The Killing of Sister George is shut down

March 11, 1969

The Killing of Sister George is shut down

The Killing of Sister George is shut down

On March 11, 1969, the 72-year-old Boston Municipal Court judge Elijah Adlow ruled that the Robert Aldrich film, The Killing of Sister George, was obscene.

On March 11, 1969, the 72-year-old Boston Municipal Court judge Elijah Adlow ruled that the Robert Aldrich film, The Killing of Sister George, was obscene.
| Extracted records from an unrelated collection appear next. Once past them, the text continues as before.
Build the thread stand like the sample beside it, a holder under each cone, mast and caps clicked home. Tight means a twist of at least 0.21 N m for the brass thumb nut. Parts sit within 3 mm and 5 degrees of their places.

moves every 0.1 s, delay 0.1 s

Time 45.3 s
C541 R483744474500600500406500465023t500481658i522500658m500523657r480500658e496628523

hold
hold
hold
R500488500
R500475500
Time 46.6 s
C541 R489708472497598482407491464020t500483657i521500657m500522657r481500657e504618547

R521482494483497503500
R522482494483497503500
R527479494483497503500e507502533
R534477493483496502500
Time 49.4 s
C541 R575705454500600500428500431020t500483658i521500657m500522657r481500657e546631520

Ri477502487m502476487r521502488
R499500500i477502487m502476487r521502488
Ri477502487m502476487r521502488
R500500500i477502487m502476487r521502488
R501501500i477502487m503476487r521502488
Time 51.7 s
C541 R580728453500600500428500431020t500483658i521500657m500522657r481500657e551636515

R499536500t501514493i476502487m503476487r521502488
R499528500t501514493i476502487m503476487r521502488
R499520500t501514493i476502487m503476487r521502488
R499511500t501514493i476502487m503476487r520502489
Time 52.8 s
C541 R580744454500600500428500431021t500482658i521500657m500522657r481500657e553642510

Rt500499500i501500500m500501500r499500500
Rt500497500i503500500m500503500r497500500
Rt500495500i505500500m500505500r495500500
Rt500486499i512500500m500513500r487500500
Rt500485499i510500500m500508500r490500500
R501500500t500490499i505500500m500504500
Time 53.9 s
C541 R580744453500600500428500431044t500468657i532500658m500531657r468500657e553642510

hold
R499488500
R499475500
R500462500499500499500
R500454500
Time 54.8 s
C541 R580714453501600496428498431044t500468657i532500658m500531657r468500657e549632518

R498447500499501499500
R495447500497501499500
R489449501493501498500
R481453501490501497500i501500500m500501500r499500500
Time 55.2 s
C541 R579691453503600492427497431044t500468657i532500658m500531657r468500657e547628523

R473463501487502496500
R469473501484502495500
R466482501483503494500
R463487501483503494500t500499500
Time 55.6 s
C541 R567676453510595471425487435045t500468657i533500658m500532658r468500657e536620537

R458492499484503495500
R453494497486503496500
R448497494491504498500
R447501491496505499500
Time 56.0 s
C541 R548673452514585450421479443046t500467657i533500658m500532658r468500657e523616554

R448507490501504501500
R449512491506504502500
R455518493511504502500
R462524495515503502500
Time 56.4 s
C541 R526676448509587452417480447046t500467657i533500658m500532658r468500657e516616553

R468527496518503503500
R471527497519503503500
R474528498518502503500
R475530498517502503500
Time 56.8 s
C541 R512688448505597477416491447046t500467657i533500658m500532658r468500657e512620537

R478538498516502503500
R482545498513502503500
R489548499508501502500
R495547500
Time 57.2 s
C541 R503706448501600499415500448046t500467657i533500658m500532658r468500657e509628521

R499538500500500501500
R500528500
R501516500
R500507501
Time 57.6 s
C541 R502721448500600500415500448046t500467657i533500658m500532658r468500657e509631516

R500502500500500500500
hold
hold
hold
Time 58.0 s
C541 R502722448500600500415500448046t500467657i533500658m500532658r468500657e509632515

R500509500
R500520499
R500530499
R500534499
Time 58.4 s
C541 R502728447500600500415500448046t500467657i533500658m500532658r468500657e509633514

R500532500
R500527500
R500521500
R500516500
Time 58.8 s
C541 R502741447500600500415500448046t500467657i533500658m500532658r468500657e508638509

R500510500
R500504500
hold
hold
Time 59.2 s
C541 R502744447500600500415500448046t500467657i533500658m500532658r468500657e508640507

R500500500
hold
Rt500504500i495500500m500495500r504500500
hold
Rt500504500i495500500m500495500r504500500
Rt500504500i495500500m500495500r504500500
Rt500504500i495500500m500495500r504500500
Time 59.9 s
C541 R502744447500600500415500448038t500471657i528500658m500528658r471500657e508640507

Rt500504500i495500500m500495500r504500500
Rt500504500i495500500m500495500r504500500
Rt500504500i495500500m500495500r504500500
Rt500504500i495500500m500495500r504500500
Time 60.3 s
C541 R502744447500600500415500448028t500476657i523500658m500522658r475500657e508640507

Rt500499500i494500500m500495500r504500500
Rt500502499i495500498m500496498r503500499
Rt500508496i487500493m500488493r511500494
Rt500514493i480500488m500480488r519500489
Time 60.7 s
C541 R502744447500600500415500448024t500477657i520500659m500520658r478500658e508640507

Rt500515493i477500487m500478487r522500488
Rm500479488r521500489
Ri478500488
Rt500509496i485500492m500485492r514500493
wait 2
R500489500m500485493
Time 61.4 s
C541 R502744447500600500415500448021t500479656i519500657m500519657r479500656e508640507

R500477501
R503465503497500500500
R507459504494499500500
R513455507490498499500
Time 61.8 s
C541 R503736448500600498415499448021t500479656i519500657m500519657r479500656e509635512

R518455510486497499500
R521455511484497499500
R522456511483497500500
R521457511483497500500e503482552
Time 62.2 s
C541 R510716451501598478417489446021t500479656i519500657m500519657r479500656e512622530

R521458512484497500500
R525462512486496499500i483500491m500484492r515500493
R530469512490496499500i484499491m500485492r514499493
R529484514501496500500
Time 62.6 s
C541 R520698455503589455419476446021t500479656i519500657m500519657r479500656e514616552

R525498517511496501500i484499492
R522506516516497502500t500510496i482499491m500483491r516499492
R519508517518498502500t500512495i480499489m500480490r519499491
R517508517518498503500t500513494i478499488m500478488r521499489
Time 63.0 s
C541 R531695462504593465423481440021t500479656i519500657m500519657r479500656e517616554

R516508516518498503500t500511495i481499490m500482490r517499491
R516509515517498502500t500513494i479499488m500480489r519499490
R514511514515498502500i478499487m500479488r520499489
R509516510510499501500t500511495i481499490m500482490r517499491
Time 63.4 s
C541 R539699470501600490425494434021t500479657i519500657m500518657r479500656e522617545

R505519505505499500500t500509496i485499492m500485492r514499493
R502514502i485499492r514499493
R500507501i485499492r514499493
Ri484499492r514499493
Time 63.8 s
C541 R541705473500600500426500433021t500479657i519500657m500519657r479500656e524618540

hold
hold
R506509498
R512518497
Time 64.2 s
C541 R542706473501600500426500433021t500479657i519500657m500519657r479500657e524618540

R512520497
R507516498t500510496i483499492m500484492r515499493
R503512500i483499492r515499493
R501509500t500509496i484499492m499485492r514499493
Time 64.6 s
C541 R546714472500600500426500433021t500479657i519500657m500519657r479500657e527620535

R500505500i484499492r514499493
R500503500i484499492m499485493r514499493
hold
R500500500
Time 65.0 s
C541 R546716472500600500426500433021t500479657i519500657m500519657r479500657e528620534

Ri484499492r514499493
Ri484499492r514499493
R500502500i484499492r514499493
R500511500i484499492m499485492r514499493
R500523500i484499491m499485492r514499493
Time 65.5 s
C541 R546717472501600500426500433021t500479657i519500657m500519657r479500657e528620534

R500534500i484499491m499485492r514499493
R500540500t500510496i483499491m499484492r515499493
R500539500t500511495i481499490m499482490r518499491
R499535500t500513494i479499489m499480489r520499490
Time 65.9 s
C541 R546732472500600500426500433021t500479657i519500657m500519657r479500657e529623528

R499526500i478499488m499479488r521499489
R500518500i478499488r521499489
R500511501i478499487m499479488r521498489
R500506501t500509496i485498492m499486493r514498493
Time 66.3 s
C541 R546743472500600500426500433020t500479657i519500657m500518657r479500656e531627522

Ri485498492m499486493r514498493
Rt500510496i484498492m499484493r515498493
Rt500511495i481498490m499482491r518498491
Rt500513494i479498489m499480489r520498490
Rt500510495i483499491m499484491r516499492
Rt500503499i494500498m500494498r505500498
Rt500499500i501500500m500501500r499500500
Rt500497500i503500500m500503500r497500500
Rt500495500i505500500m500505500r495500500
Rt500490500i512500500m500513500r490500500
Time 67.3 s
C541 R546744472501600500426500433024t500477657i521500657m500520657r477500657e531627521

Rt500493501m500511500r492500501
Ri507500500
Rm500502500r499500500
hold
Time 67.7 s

And as such he sentenced the theater manager to six months in jail and a fine of $1,000. Judge Adlow later explained that  "filth is not an indispensable item in the narrative of life." He added, “This would be a great world if people would only observe certain amenities…Those hippies, or hoppies, or whatever, miss the whole point of culture––to give everyone peace, quiet, and the right to enjoy life." While the sentence was a shock––and was immediately appealed by the owner of the Cheri movie theater––the movie’s potential for controversy was never in doubt. Adapted from a successful 1964 West End play by Frank Marcus, the big screen version made the drama's insinuation of lesbianism very real. In the film, Beryl Reid plays June, a cigar-smoking, abusive alcoholic actor who’s just lost her job as Sister George, a saintly nun on a popular soap opera. But even worse, the TV exec Mercy Croft (Coral Browne), who “killed” the soap opera, is making the moves on Alice (Susannah York), June’s live-in lover. When Lukas Heller wrote the screenplay, director Robert Aldrich pushed him to add a final scene that portrays an explicit seduction. As such, the film received an “X” rating by the newly organized MPAA rating system. While Aldrich spent $75,000 to fight the rating, many saw his insistence on this scene as purely mercenary and prurient. In The New York Times, Renata Adler jabbed, “It is the longest most unerotic, cash-conscious scene between a person and a breast there has ever been on screen, and outside a surgeon's office.”